4795   Bap33   2010 Dec 5, 12:50pm  

dude ... it's median sales price .. so the junk is gone and only good stuff is changing hands now. Things are still going down my friend.

4796   Bap33   2010 Dec 5, 12:51pm  

psst ... change that to "barbedwire" and then I'll erase this post!

4797   mikey   2010 Dec 5, 1:48pm  

4798   artistsoul   2010 Dec 5, 2:59pm  

My question is why did the realtor slash it 50%? Ted Kaczynski is infamous. This thread got posted precisely because this land sale received national news. That is some marketing. I saw links on MSN website, CNN.com, etc. Mainstream---> it's out there.

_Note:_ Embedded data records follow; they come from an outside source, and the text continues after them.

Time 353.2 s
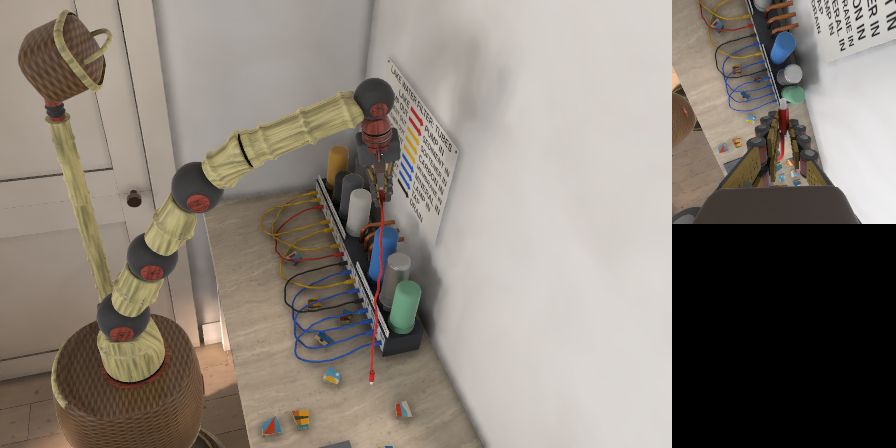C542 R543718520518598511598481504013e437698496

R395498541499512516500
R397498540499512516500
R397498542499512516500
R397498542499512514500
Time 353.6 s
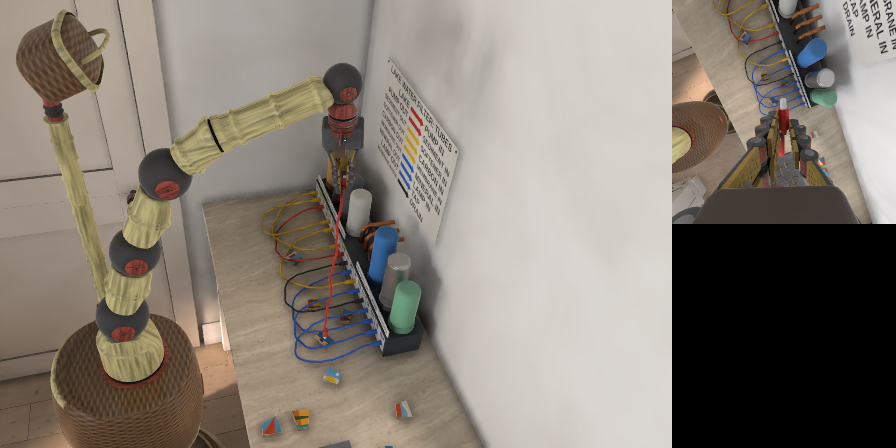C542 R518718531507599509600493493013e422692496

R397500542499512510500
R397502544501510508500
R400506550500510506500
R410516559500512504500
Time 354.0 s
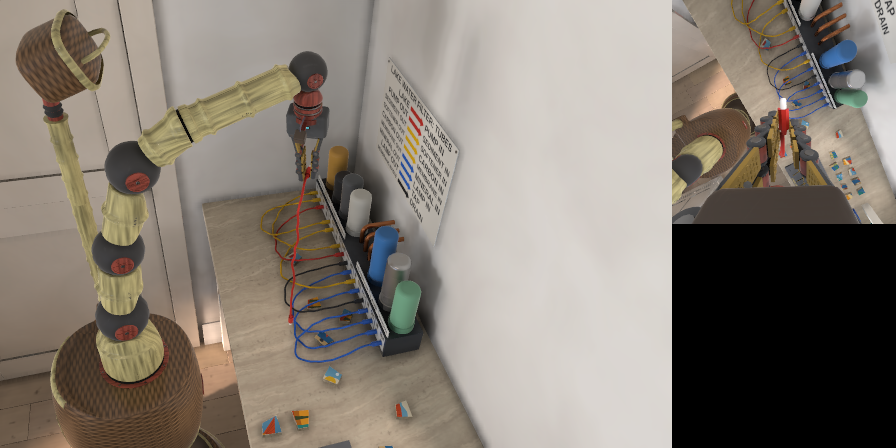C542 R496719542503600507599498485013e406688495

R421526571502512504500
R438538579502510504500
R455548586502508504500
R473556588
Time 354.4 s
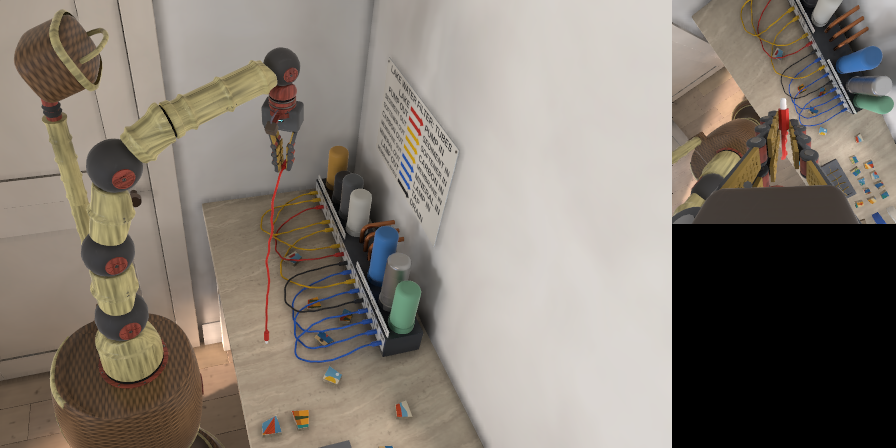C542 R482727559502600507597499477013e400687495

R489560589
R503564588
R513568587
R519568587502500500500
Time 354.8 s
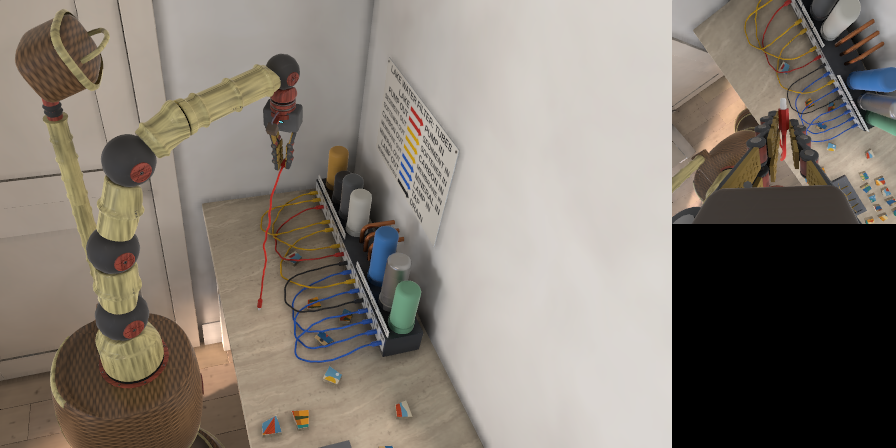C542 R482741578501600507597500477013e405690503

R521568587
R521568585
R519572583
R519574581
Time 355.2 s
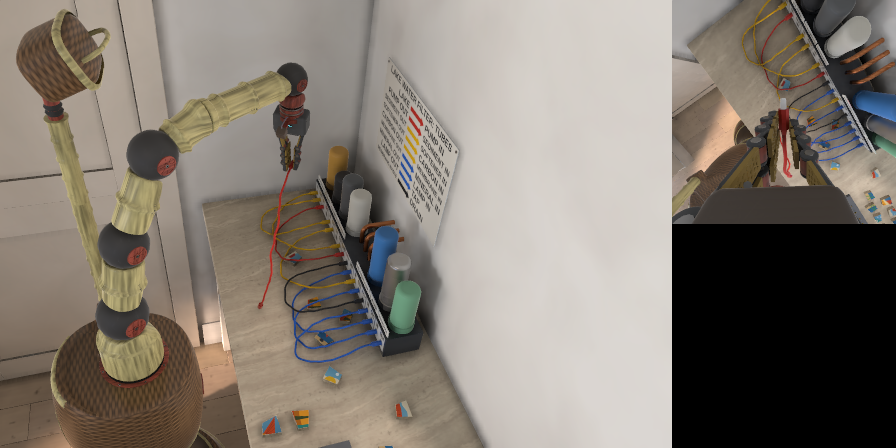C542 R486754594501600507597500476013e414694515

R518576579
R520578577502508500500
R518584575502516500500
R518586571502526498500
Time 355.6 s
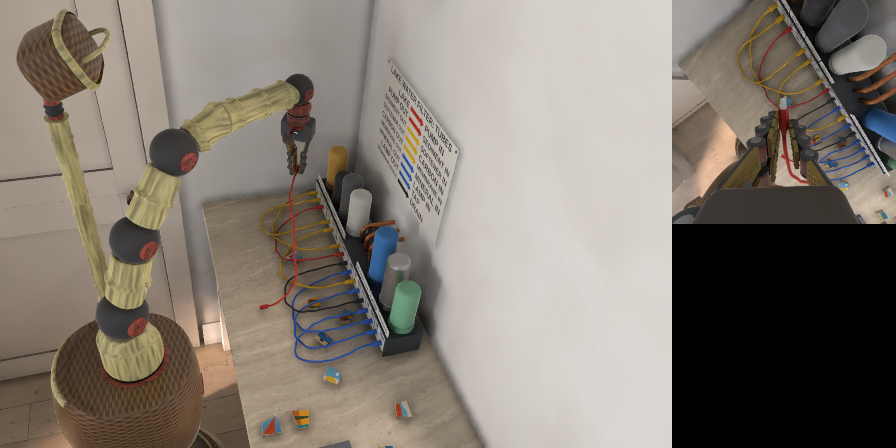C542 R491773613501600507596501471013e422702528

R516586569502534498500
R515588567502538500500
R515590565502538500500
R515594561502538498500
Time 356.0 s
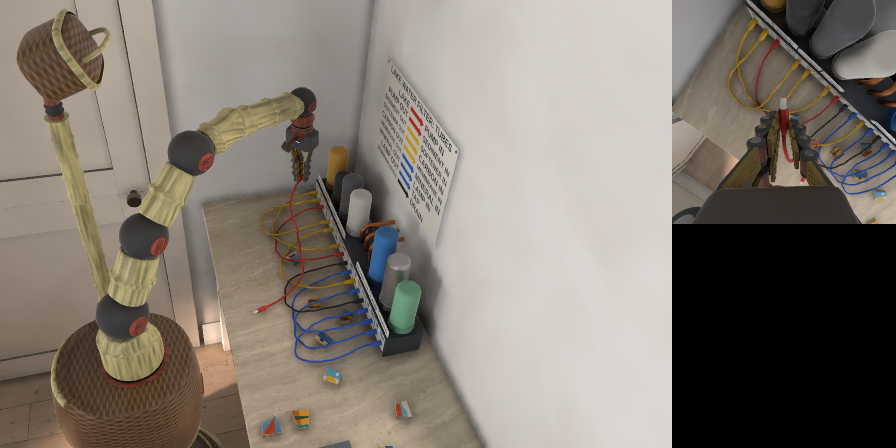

So, yeah, while 99.9999% of us kinda cringe, somebody out there will want it precisely because the unabomber hid out there. 1.4 acres in a remote Montana area in this market ---> reduce that lot. If it is the Unabomber's 1.4 acre remote lot, raise the price.

Personally, I can't get the story out of my head where Kaczynski bragged he managed to live out there in MT on about $500 per year. He evidently saved on fertilizer for his garden vegetables, if you know what I mean.